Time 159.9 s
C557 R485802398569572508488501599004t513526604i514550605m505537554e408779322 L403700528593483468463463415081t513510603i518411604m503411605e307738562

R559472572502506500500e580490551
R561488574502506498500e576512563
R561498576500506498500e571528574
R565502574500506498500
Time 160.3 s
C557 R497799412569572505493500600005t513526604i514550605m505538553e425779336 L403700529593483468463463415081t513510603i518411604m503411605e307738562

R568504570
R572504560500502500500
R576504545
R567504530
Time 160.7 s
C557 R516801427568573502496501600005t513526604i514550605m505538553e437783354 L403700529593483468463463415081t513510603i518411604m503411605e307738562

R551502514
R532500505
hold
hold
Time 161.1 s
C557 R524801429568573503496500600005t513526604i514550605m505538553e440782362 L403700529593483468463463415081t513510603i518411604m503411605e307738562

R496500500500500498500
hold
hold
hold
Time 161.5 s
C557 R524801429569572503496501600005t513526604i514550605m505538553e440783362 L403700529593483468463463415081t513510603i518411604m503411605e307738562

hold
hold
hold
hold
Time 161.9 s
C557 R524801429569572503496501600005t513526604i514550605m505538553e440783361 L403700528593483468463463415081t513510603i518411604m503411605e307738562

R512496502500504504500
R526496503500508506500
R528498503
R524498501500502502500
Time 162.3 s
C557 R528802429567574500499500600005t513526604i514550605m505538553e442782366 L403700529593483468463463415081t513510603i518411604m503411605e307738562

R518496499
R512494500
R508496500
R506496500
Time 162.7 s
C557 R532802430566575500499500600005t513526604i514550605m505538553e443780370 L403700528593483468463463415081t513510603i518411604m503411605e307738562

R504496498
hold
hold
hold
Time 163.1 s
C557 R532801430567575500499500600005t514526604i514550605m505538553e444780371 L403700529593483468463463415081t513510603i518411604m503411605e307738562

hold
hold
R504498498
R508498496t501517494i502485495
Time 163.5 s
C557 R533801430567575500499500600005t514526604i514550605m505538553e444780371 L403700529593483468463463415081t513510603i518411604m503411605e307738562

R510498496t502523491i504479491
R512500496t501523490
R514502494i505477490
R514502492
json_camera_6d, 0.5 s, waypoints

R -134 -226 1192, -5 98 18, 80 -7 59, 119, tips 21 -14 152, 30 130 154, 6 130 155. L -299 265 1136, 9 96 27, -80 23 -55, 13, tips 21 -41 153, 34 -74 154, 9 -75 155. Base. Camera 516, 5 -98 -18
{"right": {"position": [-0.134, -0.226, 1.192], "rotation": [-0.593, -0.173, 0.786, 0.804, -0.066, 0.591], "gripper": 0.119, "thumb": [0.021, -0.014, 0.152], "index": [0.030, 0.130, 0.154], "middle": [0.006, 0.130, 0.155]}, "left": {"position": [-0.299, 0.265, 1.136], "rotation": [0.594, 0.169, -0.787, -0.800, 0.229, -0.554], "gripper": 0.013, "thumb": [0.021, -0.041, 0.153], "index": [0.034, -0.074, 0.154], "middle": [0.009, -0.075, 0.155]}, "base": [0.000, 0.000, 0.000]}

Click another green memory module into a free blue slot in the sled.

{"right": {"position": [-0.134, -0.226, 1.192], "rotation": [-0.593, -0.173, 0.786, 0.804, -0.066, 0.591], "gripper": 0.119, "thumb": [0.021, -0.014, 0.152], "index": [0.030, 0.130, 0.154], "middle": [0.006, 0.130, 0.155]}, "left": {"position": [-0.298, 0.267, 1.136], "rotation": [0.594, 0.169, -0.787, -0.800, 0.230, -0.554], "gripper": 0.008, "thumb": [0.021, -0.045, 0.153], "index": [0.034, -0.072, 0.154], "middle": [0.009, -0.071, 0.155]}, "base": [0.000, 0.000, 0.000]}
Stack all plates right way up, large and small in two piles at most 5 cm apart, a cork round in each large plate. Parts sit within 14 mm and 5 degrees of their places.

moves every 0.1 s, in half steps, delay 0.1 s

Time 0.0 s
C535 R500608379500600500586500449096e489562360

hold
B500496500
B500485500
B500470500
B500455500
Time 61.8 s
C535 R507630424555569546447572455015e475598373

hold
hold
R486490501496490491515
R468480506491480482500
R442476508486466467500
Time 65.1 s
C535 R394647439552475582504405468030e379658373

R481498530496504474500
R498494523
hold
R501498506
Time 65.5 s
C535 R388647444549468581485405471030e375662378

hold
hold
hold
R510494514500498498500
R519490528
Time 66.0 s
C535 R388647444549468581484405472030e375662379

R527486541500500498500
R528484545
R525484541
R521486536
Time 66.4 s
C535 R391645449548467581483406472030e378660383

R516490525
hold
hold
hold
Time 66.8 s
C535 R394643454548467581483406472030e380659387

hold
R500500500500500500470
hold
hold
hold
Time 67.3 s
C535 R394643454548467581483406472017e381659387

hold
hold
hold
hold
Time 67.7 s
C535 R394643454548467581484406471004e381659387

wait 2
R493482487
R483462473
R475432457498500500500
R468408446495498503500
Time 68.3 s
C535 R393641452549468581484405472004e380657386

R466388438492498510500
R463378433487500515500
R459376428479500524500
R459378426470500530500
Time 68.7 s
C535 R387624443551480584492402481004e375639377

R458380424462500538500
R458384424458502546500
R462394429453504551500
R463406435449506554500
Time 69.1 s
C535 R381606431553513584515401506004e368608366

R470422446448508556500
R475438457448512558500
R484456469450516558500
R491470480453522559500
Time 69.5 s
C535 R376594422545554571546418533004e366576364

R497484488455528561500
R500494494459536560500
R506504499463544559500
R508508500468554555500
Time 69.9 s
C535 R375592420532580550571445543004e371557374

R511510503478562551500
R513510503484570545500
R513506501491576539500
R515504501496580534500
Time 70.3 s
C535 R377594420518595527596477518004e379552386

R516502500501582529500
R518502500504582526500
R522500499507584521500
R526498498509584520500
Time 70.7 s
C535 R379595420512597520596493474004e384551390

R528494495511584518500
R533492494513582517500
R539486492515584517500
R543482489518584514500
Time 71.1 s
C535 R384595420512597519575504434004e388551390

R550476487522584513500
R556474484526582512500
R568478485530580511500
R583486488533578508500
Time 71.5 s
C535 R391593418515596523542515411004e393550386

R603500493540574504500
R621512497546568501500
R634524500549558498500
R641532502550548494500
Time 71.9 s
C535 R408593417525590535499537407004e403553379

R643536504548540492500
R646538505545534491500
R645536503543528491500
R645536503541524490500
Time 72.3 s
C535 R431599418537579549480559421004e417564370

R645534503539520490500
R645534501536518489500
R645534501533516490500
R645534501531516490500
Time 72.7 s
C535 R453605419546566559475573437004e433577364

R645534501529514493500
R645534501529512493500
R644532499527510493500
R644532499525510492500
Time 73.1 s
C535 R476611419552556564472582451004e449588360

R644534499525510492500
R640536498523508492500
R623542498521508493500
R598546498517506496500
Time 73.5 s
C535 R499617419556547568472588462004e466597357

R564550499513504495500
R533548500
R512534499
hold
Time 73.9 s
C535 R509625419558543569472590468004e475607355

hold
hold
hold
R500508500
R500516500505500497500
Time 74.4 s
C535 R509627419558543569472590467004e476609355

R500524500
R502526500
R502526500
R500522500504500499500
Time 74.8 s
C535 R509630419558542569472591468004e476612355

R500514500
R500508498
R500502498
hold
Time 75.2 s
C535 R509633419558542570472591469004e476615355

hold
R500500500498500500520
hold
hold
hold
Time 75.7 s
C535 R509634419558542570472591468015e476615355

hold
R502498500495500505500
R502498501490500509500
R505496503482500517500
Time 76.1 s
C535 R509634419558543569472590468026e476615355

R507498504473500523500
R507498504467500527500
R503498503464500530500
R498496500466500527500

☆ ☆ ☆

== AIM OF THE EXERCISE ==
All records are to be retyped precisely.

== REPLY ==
Time 159.9 s
C557 R485802398569572508488501599004t513526604i514550605m505537554e408779322 L403700528593483468463463415081t513510603i518411604m503411605e307738562

R559472572502506500500e580490551
R561488574502506498500e576512563
R561498576500506498500e571528574
R565502574500506498500
Time 160.3 s
C557 R497799412569572505493500600005t513526604i514550605m505538553e425779336 L403700529593483468463463415081t513510603i518411604m503411605e307738562

R568504570
R572504560500502500500
R576504545
R567504530
Time 160.7 s
C557 R516801427568573502496501600005t513526604i514550605m505538553e437783354 L403700529593483468463463415081t513510603i518411604m503411605e307738562

R551502514
R532500505
hold
hold
Time 161.1 s
C557 R524801429568573503496500600005t513526604i514550605m505538553e440782362 L403700529593483468463463415081t513510603i518411604m503411605e307738562

R496500500500500498500
hold
hold
hold
Time 161.5 s
C557 R524801429569572503496501600005t513526604i514550605m505538553e440783362 L403700529593483468463463415081t513510603i518411604m503411605e307738562

hold
hold
hold
hold
Time 161.9 s
C557 R524801429569572503496501600005t513526604i514550605m505538553e440783361 L403700528593483468463463415081t513510603i518411604m503411605e307738562

R512496502500504504500
R526496503500508506500
R528498503
R524498501500502502500
Time 162.3 s
C557 R528802429567574500499500600005t513526604i514550605m505538553e442782366 L403700529593483468463463415081t513510603i518411604m503411605e307738562

R518496499
R512494500
R508496500
R506496500
Time 162.7 s
C557 R532802430566575500499500600005t513526604i514550605m505538553e443780370 L403700528593483468463463415081t513510603i518411604m503411605e307738562

R504496498
hold
hold
hold
Time 163.1 s
C557 R532801430567575500499500600005t514526604i514550605m505538553e444780371 L403700529593483468463463415081t513510603i518411604m503411605e307738562

hold
hold
R504498498
R508498496t501517494i502485495
Time 163.5 s
C557 R533801430567575500499500600005t514526604i514550605m505538553e444780371 L403700529593483468463463415081t513510603i518411604m503411605e307738562

R510498496t502523491i504479491
R512500496t501523490
R514502494i505477490
R514502492
json_camera_6d, 0.5 s, waypoints

R -134 -226 1192, -5 98 18, 80 -7 59, 119, tips 21 -14 152, 30 130 154, 6 130 155. L -299 265 1136, 9 96 27, -80 23 -55, 13, tips 21 -41 153, 34 -74 154, 9 -75 155. Base. Camera 516, 5 -98 -18
{"right": {"position": [-0.134, -0.226, 1.192], "rotation": [-0.593, -0.173, 0.786, 0.804, -0.066, 0.591], "gripper": 0.119, "thumb": [0.021, -0.014, 0.152], "index": [0.030, 0.130, 0.154], "middle": [0.006, 0.130, 0.155]}, "left": {"position": [-0.299, 0.265, 1.136], "rotation": [0.594, 0.169, -0.787, -0.800, 0.229, -0.554], "gripper": 0.013, "thumb": [0.021, -0.041, 0.153], "index": [0.034, -0.074, 0.154], "middle": [0.009, -0.075, 0.155]}, "base": [0.000, 0.000, 0.000]}

Click another green memory module into a free blue slot in the sled.

{"right": {"position": [-0.134, -0.226, 1.192], "rotation": [-0.593, -0.173, 0.786, 0.804, -0.066, 0.591], "gripper": 0.119, "thumb": [0.021, -0.014, 0.152], "index": [0.030, 0.130, 0.154], "middle": [0.006, 0.130, 0.155]}, "left": {"position": [-0.298, 0.267, 1.136], "rotation": [0.594, 0.169, -0.787, -0.800, 0.230, -0.554], "gripper": 0.008, "thumb": [0.021, -0.045, 0.153], "index": [0.034, -0.072, 0.154], "middle": [0.009, -0.071, 0.155]}, "base": [0.000, 0.000, 0.000]}
Stack all plates right way up, large and small in two piles at most 5 cm apart, a cork round in each large plate. Parts sit within 14 mm and 5 degrees of their places.

moves every 0.1 s, in half steps, delay 0.1 s

Time 0.0 s
C535 R500608379500600500586500449096e489562360

hold
B500496500
B500485500
B500470500
B500455500
Time 61.8 s
C535 R507630424555569546447572455015e475598373

hold
hold
R486490501496490491515
R468480506491480482500
R442476508486466467500
Time 65.1 s
C535 R394647439552475582504405468030e379658373

R481498530496504474500
R498494523
hold
R501498506
Time 65.5 s
C535 R388647444549468581485405471030e375662378

hold
hold
hold
R510494514500498498500
R519490528
Time 66.0 s
C535 R388647444549468581484405472030e375662379

R527486541500500498500
R528484545
R525484541
R521486536
Time 66.4 s
C535 R391645449548467581483406472030e378660383

R516490525
hold
hold
hold
Time 66.8 s
C535 R394643454548467581483406472030e380659387

hold
R500500500500500500470
hold
hold
hold
Time 67.3 s
C535 R394643454548467581483406472017e381659387

hold
hold
hold
hold
Time 67.7 s
C535 R394643454548467581484406471004e381659387

wait 2
R493482487
R483462473
R475432457498500500500
R468408446495498503500
Time 68.3 s
C535 R393641452549468581484405472004e380657386

R466388438492498510500
R463378433487500515500
R459376428479500524500
R459378426470500530500
Time 68.7 s
C535 R387624443551480584492402481004e375639377

R458380424462500538500
R458384424458502546500
R462394429453504551500
R463406435449506554500
Time 69.1 s
C535 R381606431553513584515401506004e368608366

R470422446448508556500
R475438457448512558500
R484456469450516558500
R491470480453522559500
Time 69.5 s
C535 R376594422545554571546418533004e366576364

R497484488455528561500
R500494494459536560500
R506504499463544559500
R508508500468554555500
Time 69.9 s
C535 R375592420532580550571445543004e371557374

R511510503478562551500
R513510503484570545500
R513506501491576539500
R515504501496580534500
Time 70.3 s
C535 R377594420518595527596477518004e379552386

R516502500501582529500
R518502500504582526500
R522500499507584521500
R526498498509584520500
Time 70.7 s
C535 R379595420512597520596493474004e384551390

R528494495511584518500
R533492494513582517500
R539486492515584517500
R543482489518584514500
Time 71.1 s
C535 R384595420512597519575504434004e388551390

R550476487522584513500
R556474484526582512500
R568478485530580511500
R583486488533578508500
Time 71.5 s
C535 R391593418515596523542515411004e393550386

R603500493540574504500
R621512497546568501500
R634524500549558498500
R641532502550548494500
Time 71.9 s
C535 R408593417525590535499537407004e403553379

R643536504548540492500
R646538505545534491500
R645536503543528491500
R645536503541524490500
Time 72.3 s
C535 R431599418537579549480559421004e417564370

R645534503539520490500
R645534501536518489500
R645534501533516490500
R645534501531516490500
Time 72.7 s
C535 R453605419546566559475573437004e433577364

R645534501529514493500
R645534501529512493500
R644532499527510493500
R644532499525510492500
Time 73.1 s
C535 R476611419552556564472582451004e449588360

R644534499525510492500
R640536498523508492500
R623542498521508493500
R598546498517506496500
Time 73.5 s
C535 R499617419556547568472588462004e466597357

R564550499513504495500
R533548500
R512534499
hold
Time 73.9 s
C535 R509625419558543569472590468004e475607355

hold
hold
hold
R500508500
R500516500505500497500
Time 74.4 s
C535 R509627419558543569472590467004e476609355

R500524500
R502526500
R502526500
R500522500504500499500
Time 74.8 s
C535 R509630419558542569472591468004e476612355

R500514500
R500508498
R500502498
hold
Time 75.2 s
C535 R509633419558542570472591469004e476615355

hold
R500500500498500500520
hold
hold
hold
Time 75.7 s
C535 R509634419558542570472591468015e476615355

hold
R502498500495500505500
R502498501490500509500
R505496503482500517500
Time 76.1 s
C535 R509634419558543569472590468026e476615355

R507498504473500523500
R507498504467500527500
R503498503464500530500
R498496500466500527500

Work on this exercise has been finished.